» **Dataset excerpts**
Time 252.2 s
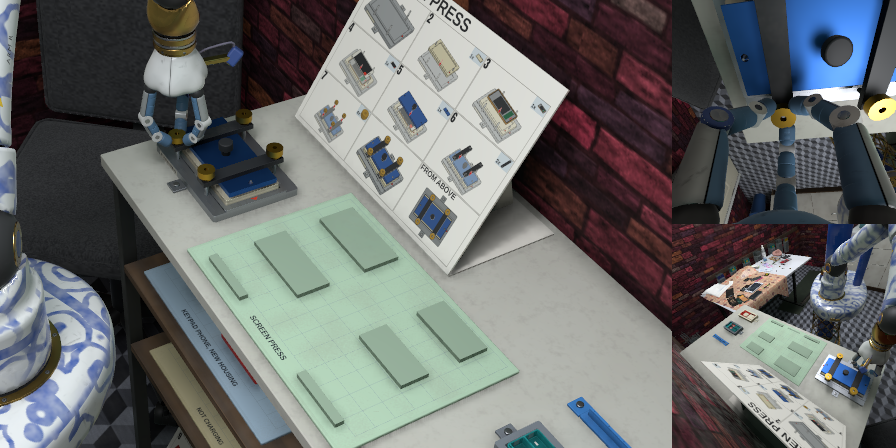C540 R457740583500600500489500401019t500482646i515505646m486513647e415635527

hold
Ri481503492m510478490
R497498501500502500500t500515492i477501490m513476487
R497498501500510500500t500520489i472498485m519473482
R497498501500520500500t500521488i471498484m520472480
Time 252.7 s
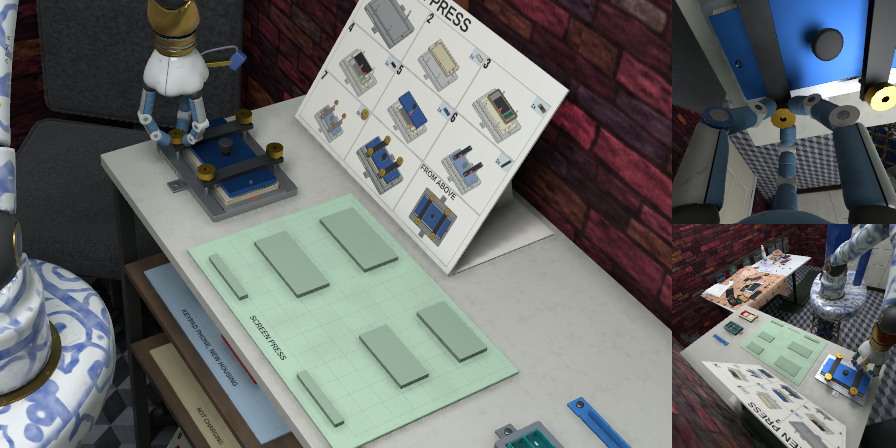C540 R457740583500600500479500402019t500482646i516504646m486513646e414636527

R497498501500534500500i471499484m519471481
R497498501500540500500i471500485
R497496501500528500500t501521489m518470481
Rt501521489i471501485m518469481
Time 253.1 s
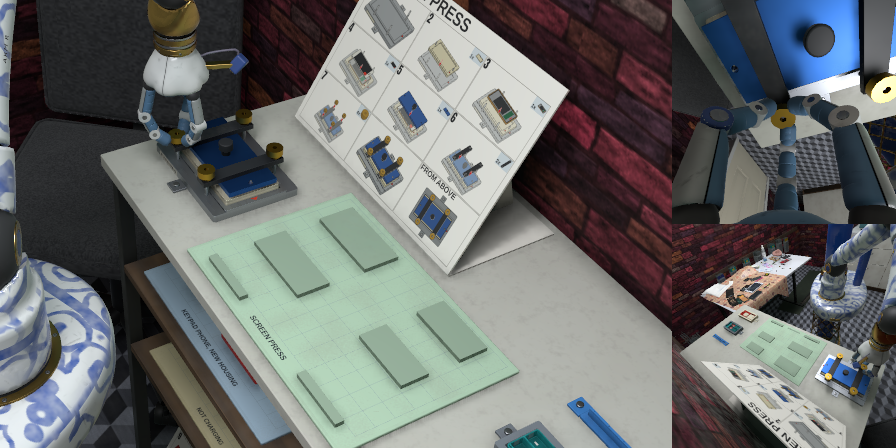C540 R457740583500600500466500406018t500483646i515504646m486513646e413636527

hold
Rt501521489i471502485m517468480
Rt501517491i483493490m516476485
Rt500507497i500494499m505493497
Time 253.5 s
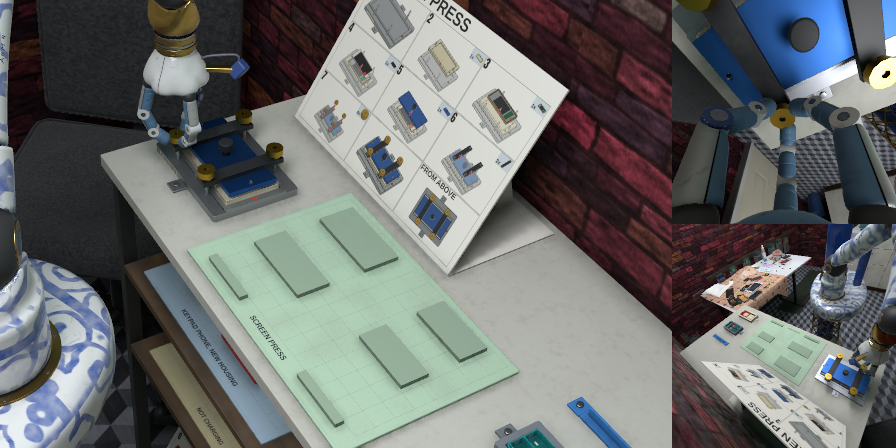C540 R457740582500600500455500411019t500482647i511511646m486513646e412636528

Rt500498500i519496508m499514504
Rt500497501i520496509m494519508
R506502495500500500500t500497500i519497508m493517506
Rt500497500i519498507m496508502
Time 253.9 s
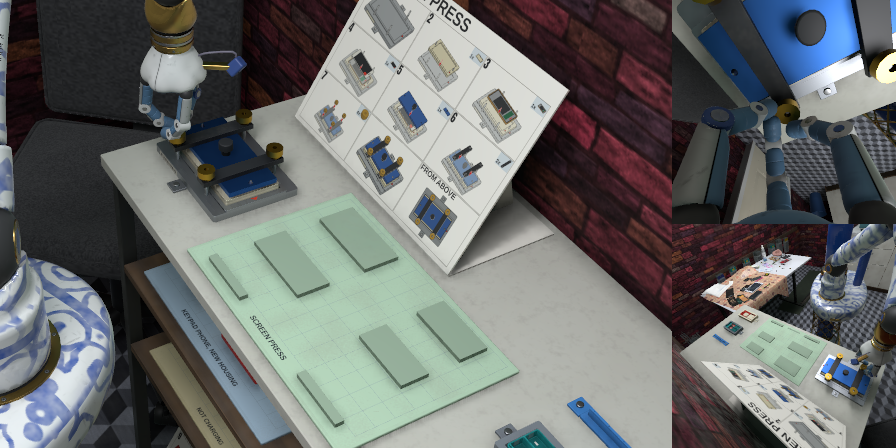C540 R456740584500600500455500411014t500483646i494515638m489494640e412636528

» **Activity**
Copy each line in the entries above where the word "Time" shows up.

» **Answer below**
Time 252.2 s
Time 252.7 s
Time 253.1 s
Time 253.5 s
Time 253.9 s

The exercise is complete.